In article <1993May21.170848.18186@ucsu.Colorado.EDU> fcrary@ucsu.Colorado.EDU (Frank Crary) writes:

>Exactly how small? Unless I'm very much mistaken, it can't be arbitrarily
>small and the size scales with the size of the primary. 5 - 10cm
>is typical of the current ~1m telescopes, but wouldn't you need
>something more like 50 cm for a 5-m primary?
>
>
>Does this mean you can have an arbitrarily small mirror, so long as
>you could also make the individual elements arbitrarily small? I'm
>not sure how you could: Can you actuate a 2mm mirror accurately
>enough. I assume the distance it would have to be moved would
>similarly be scaled down. Does that mean it has to be accurately
>moved distances on the order of a micron? 
>
>  
>But how quickly can these hundreds of element arrays be adjusted? 
>The required time scale increases faster than linearly with 
>the observed frequency. All in all, I think my original remark
>was reasonably accurate: Large (~5m) adaptive telescopes working
>in the visible are still a long way away.
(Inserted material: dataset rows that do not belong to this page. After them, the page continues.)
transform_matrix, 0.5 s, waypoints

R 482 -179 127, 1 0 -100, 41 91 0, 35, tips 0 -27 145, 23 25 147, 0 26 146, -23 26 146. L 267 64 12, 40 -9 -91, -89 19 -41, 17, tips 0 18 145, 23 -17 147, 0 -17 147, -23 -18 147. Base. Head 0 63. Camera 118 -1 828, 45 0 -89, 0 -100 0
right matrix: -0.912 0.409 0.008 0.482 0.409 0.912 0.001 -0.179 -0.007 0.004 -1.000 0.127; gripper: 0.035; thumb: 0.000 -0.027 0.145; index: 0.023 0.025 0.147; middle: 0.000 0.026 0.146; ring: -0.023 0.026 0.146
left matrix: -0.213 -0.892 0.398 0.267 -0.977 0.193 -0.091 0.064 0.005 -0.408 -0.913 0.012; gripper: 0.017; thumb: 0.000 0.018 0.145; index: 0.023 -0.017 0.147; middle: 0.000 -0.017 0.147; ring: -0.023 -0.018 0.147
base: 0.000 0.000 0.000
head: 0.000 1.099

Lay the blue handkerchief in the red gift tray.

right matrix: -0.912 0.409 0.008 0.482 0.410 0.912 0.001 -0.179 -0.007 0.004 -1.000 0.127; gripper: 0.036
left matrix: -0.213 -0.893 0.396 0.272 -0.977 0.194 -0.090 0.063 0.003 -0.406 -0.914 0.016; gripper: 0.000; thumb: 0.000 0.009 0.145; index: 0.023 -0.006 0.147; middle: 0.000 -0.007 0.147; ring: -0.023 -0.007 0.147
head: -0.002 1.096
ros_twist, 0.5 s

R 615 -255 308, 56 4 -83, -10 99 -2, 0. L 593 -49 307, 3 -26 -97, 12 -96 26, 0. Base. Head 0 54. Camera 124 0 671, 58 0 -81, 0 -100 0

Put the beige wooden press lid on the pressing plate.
Last year I was involved with a NASA study on laser power beaming
to orbiting spacecraft (I was working the spacecraft end).  As
a result, I got to sit in on presentations on the current state
of the art in wavefront control.  The coherence scale of the
atmosphere is on the order of 6 cm on the ground.  The deformable
mirror can be any mirror in your optical train, but the
preferred location is the last surface before your imaging
electronics (CCD).  This way you can not only adjust for atmospheric
distortion, but also for any mechanical distortion caused by
the primary and secondary mirrors due to temperature and gravity.

The deformable mirror can be small, limited by diffraction onto
your imaging electronics, and by the ability to fabricate small
actuators.  The NASA program was looking at hexagonal segments
2 cm across for the deformable mirror.  Each segment has 3
peizo-electric acuators.  Quartz has the property of changing
shape under electric fields.  A sufficiently long rod of quartz
can provide the several tens of wavelengths of movement needed
to handle the distortions.  The positioning resolution acheived
is about 4 nanometers, which gives a tilt resolution of .2
microradian for a 2cm segment (or 0.04 arc second).

The 2 cm segment size was chosen for manufacturing reasons.
The concept is to have a control chip for each segment mounted
on the backplane, and driving the peizoelectric actuators.
The segment is mounted on the front side, and the actuators are
mounted to the back of the segment and to a structual backing.

The whole mirror has to be driven at about 200Hz, since that is
the characteristic time for the atmospheric distortions (it is
a function of wind velocity in the atmosphere, and the turbulence
it generates.

The current limiting factor on the adaptived optics is the computer
power to analyze the distorted guide star image and calculate how
to command the mirror segments.  For an 8m telescope with 0.1
arc second resolution, it would (in 1992) take 30 racks full
of signal processing chips to do solutions at 200 Hz (those are
19 inch wide by 6 foot high racks).  Where n is the number of
segments, the processing to solve the distortion goes as n*ln(n),
and n goes as diameter squared.  

Today, you can back down by restricting to a smaller mirror, or
by not solving as fast, thus losing some resolution.  But you
can in the lab today show real performance gain in the visible
for dozens to a few hundred elements, good for up to about a
1 meter telescope.  Hopefully in a decade or two the cost of the
processing chips will come down to where you can afford to drive
a big telescope.

Dani Eder


-- 
Dani Eder/Meridian Investment Company/(205)464-2697(w)/232-7467(h)/
Rt.1, Box 188-2, Athens AL 35611/Location: 34deg 37' N 86deg 43' W +100m alt.